First, Attorney General sessions wrote the initial letter concluding that DACA was unlawful. He chose to rely entirely on the Fifth Circuit's DAPA decision. Sessions did not offer any additional legal analysis why DACA was illegal or unconstitutional. Why? To do so, he would have had to cast doubt on other areas of immigration law. Consider what would happen if Justice Thomas's DACA dissent was a majority opinion. His analysis would have rendered huge swaths of the INA unconstitutional. Sessions, as a private citizen, no doubt agrees with Thomas. But the AG could only go so far. As a result, he took the unusual step of limiting executive power, but did so in such a precise fashion to avoid upsetting other areas of law.
However, throughout the litigation, DOJ refused to explain precisely why DACA was unlawful. They would only cite on the Fifth Circuit analysis. Indeed, Judge Bates cited my work to demonstrate that DOJ refused to argue this point.
At least one commentator has identified a second possible constitutional argument in the Sessions Letter: "The Obama administration's open-ended reading of certain definitional provisions of the Immigration and Nationality Act (INA) would run afoul of the nondelegation doctrine." See Josh Blackman, Understanding Sessions's Justification to Rescind DACA, Lawfare (Jan. 16, 2018, 8:00 AM) https://www.lawfareblog.com/understanding-sessionss-justification-rescind-daca; see also Texas, 809 F.3d at 150 (noting that the plaintiffs there had asserted "constitutional claims under the Take Care Clause" and the "separation of powers doctrine"). The government does not raise these arguments, however, so the Court will not consider them.
Second, Acting Secretary Dukes, according to the Times, "did not want her name on what she saw as anti-immigrant policy rationales put forth by Mr. Sessions." As a result, she did not offer any additional policy rationales to wind down DACA. Once again, President Trump was burned because he was unable to keep critical positions staffed.

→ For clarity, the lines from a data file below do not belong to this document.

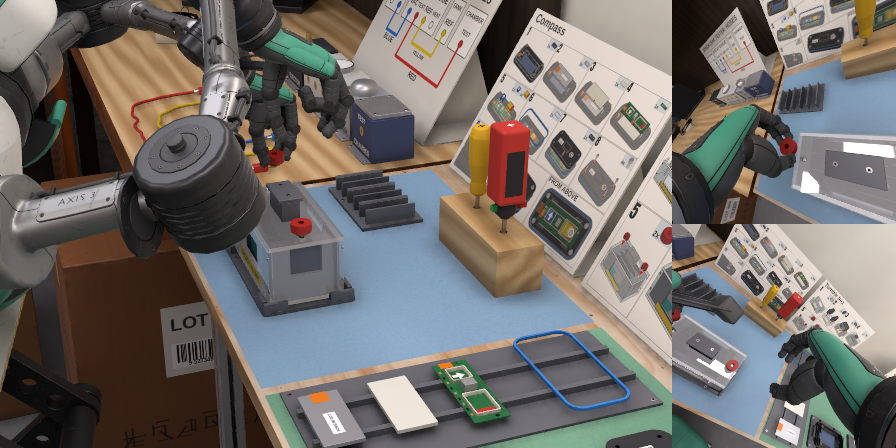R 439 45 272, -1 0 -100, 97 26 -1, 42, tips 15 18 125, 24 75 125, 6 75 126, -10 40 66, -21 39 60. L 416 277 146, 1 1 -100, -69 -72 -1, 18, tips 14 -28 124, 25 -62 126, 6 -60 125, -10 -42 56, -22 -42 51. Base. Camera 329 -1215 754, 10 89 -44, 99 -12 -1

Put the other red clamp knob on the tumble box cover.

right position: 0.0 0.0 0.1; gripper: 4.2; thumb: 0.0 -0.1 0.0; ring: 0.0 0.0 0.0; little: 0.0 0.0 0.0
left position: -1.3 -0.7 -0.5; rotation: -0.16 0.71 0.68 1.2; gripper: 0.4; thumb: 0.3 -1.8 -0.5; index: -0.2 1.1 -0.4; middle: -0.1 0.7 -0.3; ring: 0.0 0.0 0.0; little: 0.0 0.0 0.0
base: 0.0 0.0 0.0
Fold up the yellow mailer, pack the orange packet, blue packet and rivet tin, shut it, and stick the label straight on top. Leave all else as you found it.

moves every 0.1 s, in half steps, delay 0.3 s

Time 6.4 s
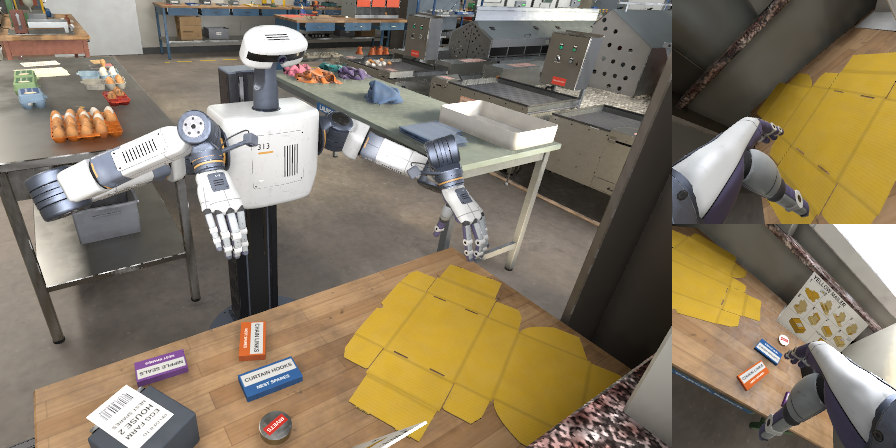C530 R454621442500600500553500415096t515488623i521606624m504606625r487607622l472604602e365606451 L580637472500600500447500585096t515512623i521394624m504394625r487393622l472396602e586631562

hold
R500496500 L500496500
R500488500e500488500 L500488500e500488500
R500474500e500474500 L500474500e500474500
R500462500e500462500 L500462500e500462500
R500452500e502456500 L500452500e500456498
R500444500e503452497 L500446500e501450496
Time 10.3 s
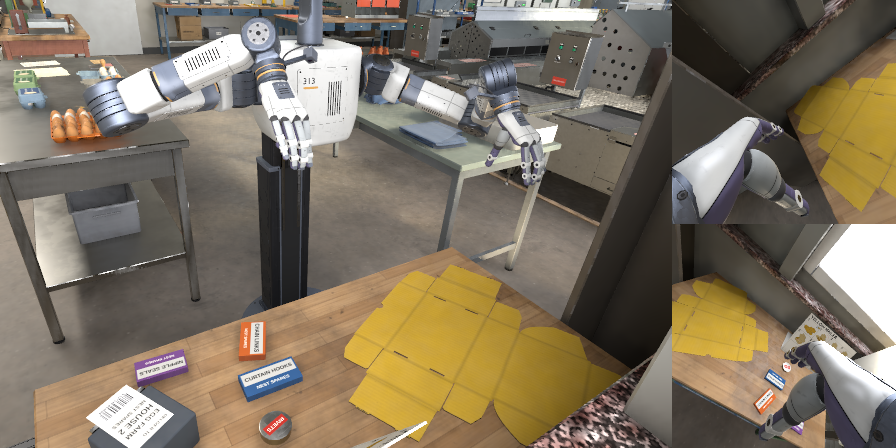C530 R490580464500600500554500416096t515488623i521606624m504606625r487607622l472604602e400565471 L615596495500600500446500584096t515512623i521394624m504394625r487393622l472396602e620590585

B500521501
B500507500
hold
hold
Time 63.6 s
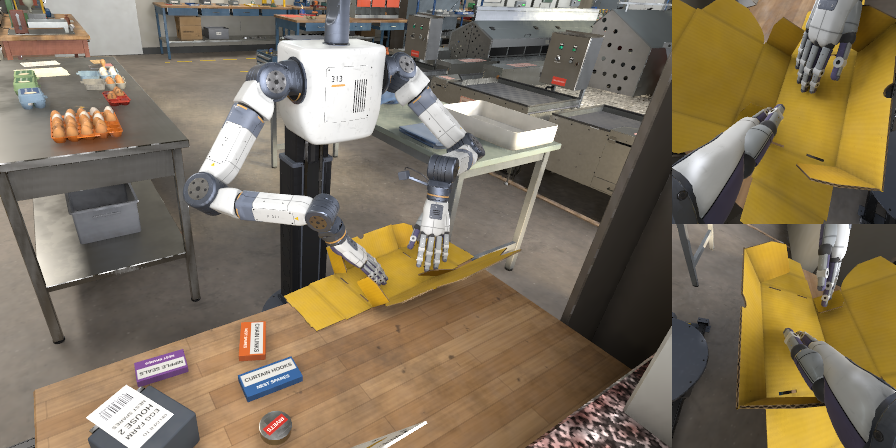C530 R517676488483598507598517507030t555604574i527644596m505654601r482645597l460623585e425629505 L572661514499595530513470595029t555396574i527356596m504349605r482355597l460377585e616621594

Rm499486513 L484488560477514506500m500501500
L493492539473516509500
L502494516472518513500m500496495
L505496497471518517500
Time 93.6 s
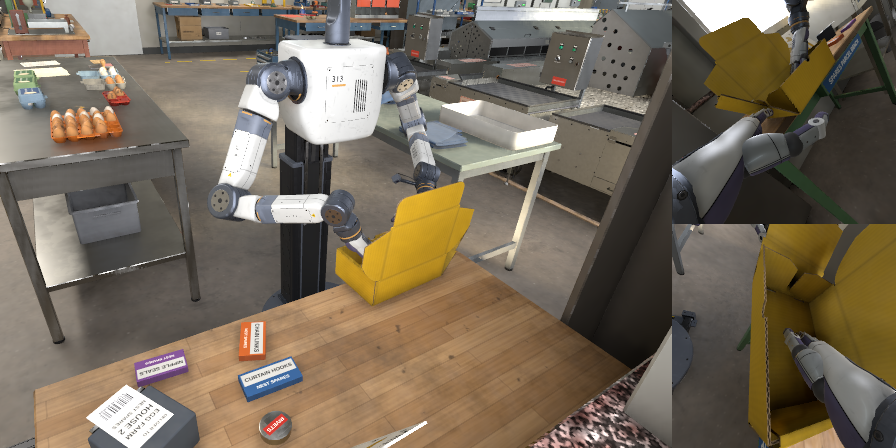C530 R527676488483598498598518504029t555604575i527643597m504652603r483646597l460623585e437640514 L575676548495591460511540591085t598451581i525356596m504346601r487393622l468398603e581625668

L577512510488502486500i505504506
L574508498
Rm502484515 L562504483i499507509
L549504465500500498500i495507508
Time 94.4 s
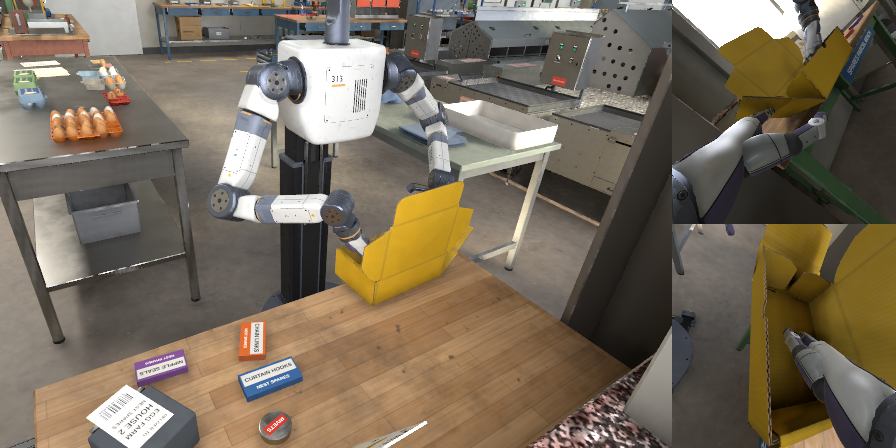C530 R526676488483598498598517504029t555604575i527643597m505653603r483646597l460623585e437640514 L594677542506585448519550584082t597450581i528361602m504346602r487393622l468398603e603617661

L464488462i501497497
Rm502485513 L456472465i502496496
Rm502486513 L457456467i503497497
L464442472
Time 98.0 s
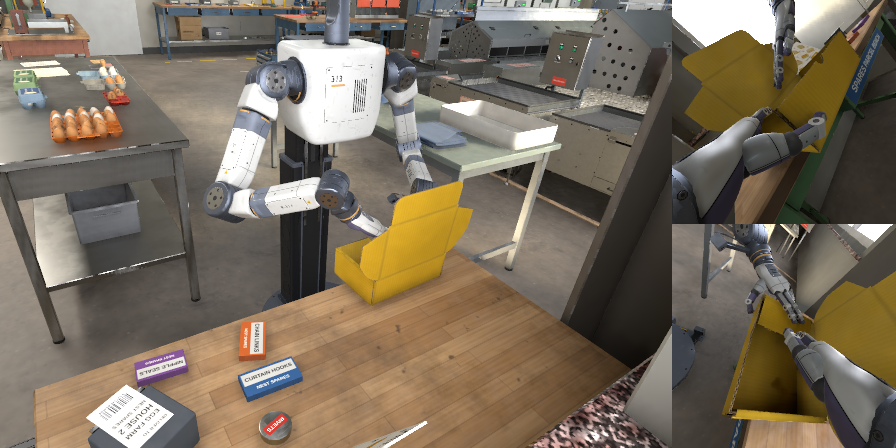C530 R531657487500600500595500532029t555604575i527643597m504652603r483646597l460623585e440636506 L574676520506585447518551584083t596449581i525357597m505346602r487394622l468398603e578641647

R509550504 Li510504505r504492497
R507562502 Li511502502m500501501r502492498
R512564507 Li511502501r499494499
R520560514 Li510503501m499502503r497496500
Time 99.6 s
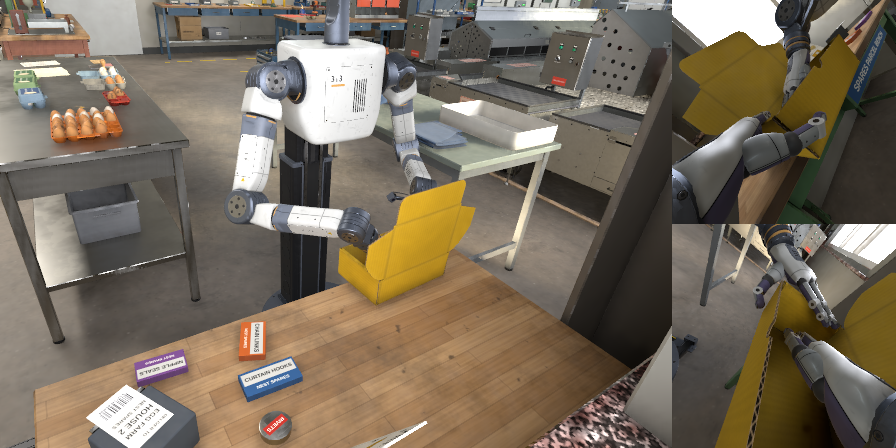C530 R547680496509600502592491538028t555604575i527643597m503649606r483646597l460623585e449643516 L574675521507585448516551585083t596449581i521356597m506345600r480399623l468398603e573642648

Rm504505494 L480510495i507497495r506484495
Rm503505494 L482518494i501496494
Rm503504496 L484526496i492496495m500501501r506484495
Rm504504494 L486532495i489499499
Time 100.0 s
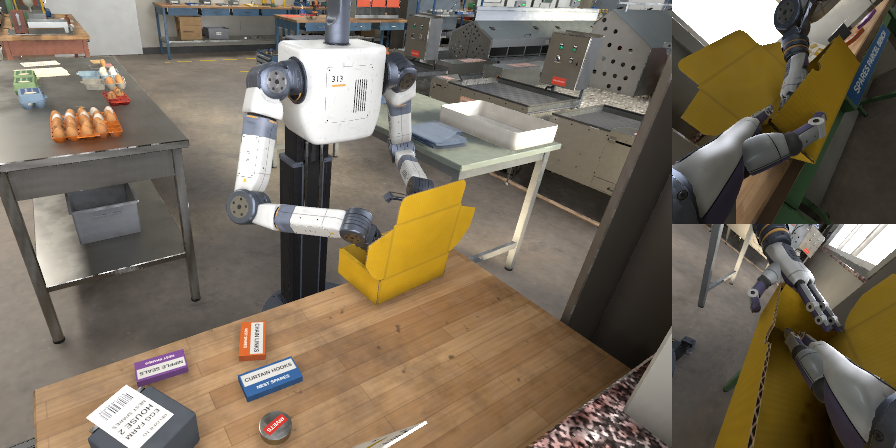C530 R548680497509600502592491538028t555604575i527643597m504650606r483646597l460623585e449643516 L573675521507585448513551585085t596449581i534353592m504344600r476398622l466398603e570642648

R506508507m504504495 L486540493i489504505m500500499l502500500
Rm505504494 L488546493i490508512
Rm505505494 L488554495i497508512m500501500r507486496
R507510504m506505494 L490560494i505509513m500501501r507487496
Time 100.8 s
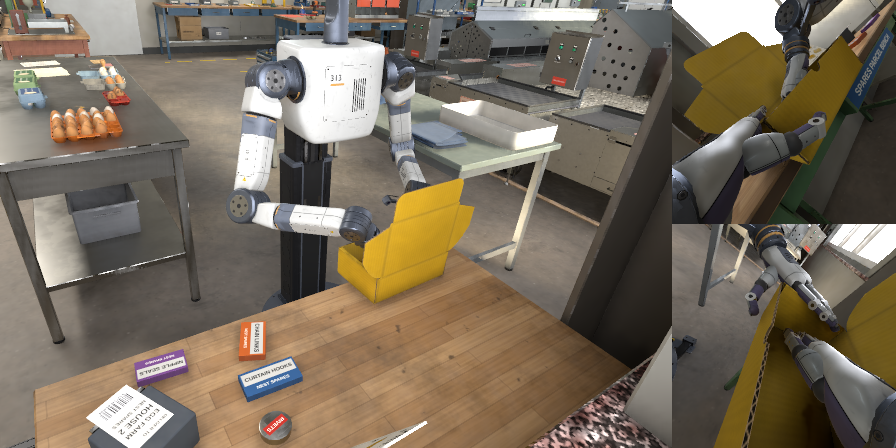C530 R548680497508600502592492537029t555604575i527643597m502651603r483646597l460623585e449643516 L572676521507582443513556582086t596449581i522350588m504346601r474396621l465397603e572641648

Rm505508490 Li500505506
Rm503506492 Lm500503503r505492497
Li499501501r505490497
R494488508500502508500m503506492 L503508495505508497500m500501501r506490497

Some people argue that the President was unwilling to accept the policy implications of saying that DACA is a bad policy. I don't find this argument persuasive. Trump routinely blames his subordinates for things he ordered, and absolve any responsibility. (Recall how he blamed Barr for firing Berman). I don't think the average American knows, or cares, about the difference between saying (1) DACA is illegal, and (2) DACA is bad policy. Most people conflate the two elements. The problem here was Dukes, not Trump's cowardice.
Third, Judge Bates gave DHS a chance for a do-over. At the time, Secretary Nielsen wrote a new memo. DOJ argued that it merely reaffirmed by Dukes said. I thought it added new rationales. Ultimately, the Chief discarded it. (But Justice Kavanaugh found it dispositive). Why didn't the administration issue an unambiguous and robust defense of the rescission? I think the answer is timing. To issue a new policy would have brought the litigation back to square one. In hindsight, we now know that the rescission took up the entirety of Trump's term in office. But at the time, DOJ may have thought that SCOTUS would granted their petition for certiorari before judgment, and resolve this issue in 2018 or even 2019. Recall that DOJ had some success with emergency stays in the travel ban litigation. But the Supreme Court would not bail out the government. This issue stretched all the way to June 2020, without any clear resolution.
These three factors, I think, contribute to the government's defeat. There is nothing insidious. There was no bureaucratic "resistance." Rather, a combination of incompetence and institutional constraints yielded an inadequate agency action. In normal times, I think any other administration would have squared enough corners. But not with this administration during Blue June.